2 Replies Latest reply: Nov 17, 2011 9:49 AM by Bernie Case
matuzalem Level 1 Level 1 (5 points)

Nasty NFS bug in 10.6.8,  running a PCP Server. xgrid clients, have NFS timeouts/disconnects, and jobs fail. Anyone else experiencing this issue?

 

Jul 29 17:01:34 servername org.machx.snmp-data[46790]: Time to sleep 60 seconds

Jul 29 17:02:34 servername org.machx.snmp-data[46790]: done

Jul 29 17:02:41 servername KernelEventAgent[48]: tid 00000000 received event(s) VQ_NOTRESP (1)

Jul 29 17:02:41 servername KernelEventAgent[48]: tid 00000000 type 'nfs', mounted on '/Network/Servers/someserver.some.edu/Volumes/PCP2_Media/Podcast_Producer_Libra ry', from 'someserver.some.edu:/Volumes/PCP2_Media/Podcast_Producer_Library', not responding

Jul 29 17:02:41 servername KernelEventAgent[48]: tid 00000000 found 1 filesystem(s) with problem(s)

Jul 29 17:02:58 servername KernelEventAgent[48]: tid 00000000 unmounting 1 filesystems

Jul 29 17:03:08 servername pcastaction[46809]: PodcastProducer::Actions::QTImport: FINISH

 

* Mac Pro running 10.6.8v2 with two Mac Pro xgrid clients.

* When the clients access the NFS share, the server stops responding, All TCP connections die, and after a few minutes/seconds it responds again. Jobs fail.

* Not surprisingly, NFS disconnect has caused clients to Kernel Panic.

* I reverted to 10.6.7 and the issue subsided.

 

is anyone else having PCP/NFS/Xgrid issues with 10.6.8 server ?

 

Any insigt would be greatly appreciated.

  • 1. Re: NFS bug in 10.6.8, PCP Server. xgrid clients, NFS timeouts/disconnects, jobs fail.
    Matthew Ziegele Level 2 Level 2 (180 points)

    Just encountered this bug with 10.6.8 - seems no help is out there, going to revert  to 10.6.7

     

     

     

     

     

    Nov 14 14:27:22 archive KernelEventAgent[66]: tid 00000000 type 'nfs', mounted on '/Volumes/isilon', from '192.168.10.24:/ifs/data/', not responding
    Nov 14 14:27:22 archive KernelEventAgent[66]: tid 00000000 found 1 filesystem(s) with problem(s)
    Nov 14 14:29:14 archive KernelEventAgent[66]: tid 00000000 received event(s) VQ_NOTRESP (1)

     

    Matthew Ziegele

  • 2. Re: NFS bug in 10.6.8, PCP Server. xgrid clients, NFS timeouts/disconnects, jobs fail.
    Bernie Case Level 1 Level 1 (35 points)
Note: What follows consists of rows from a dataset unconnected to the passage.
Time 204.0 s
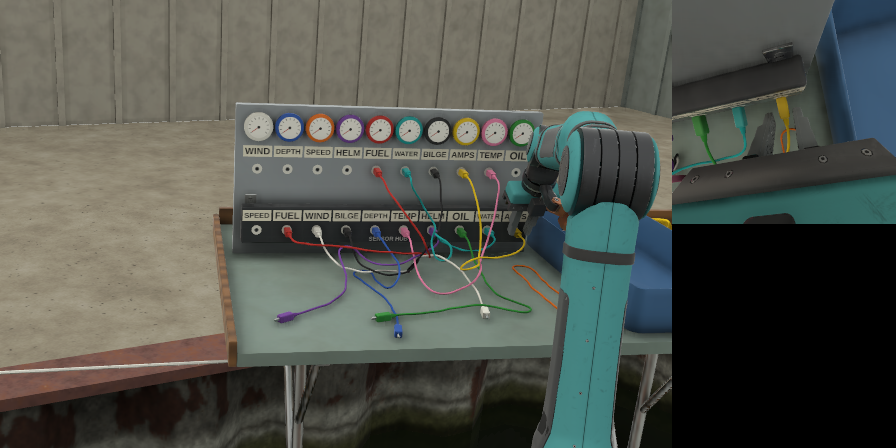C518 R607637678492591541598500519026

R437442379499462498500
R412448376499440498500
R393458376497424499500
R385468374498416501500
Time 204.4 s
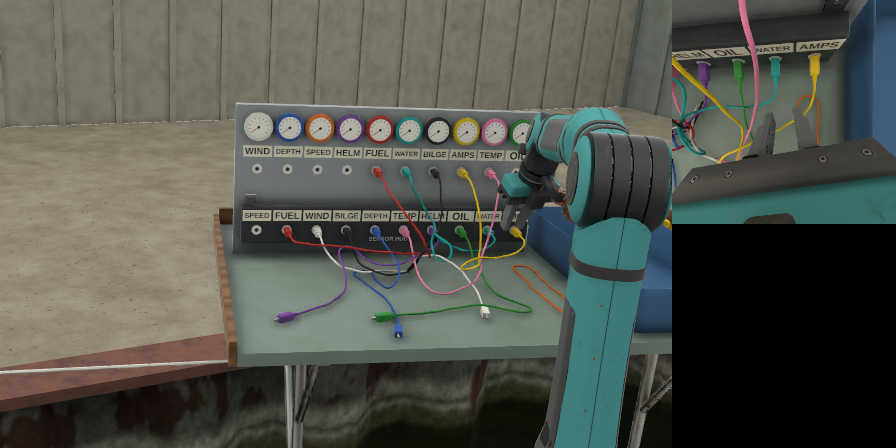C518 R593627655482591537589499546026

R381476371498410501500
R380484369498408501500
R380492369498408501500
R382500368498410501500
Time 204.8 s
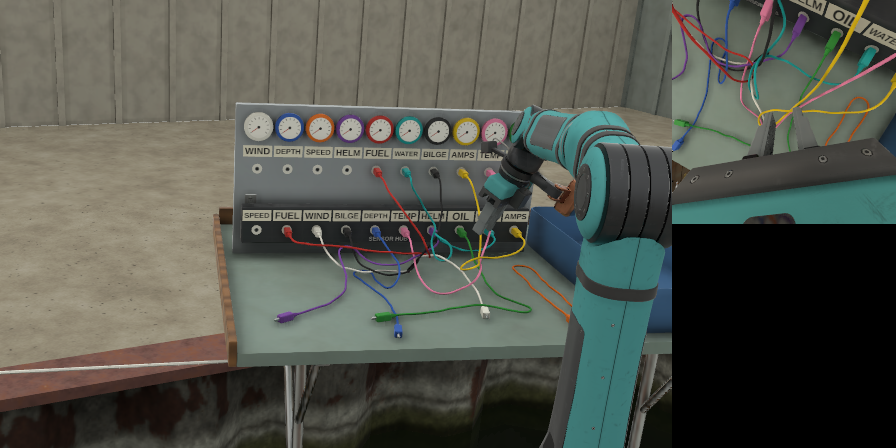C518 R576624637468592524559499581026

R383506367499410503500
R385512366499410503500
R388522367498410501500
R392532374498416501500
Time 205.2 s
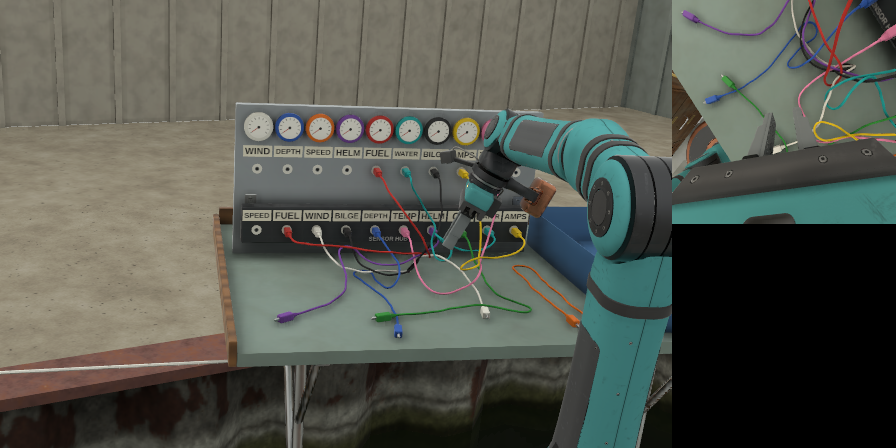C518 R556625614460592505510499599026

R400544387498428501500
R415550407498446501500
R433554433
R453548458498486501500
    Just a thought, and it may not apply here... but - I've seen timeouts with Macs and NFS servers (I have experience with Isilon) when a Mac attempts to delete a large file.  The Mac times out waiting for confirmation from the server that the file has been deleted.  There are ways to change the NFS timeouts on the Mac to make it less likely it'll hit a timeout.  Or, the Isilon can be upgraded to OneFS 6.5 or later, which can return the delete confirmation much faster to the client.

     

    The default timeouts on the Mac for a unresponsive NFS mount are controlled via a couple of options in /etc/nfs.conf.  From the nfs.conf man page...

     

         nfs.client.initialdowndelay

                  When an NFS server is not responding, this option specifies how

                  long to wait (in seconds) before the initial notification is

                  posted.  The default is 12 seconds.

     

         nfs.client.nextdowndelay

                  When an NFS server is not responding, this option specifies how

                  long to wait (in seconds) between notifications.  The default is

                  30 seconds.

     

    So basically, if you change the initialdowndelay value (increase it from 12), it's possible you'll end up avoiding the timeout message.  Alternatively, upgrading OneFS may be a better option as it won't require going around to all of your Macs, making these config changes.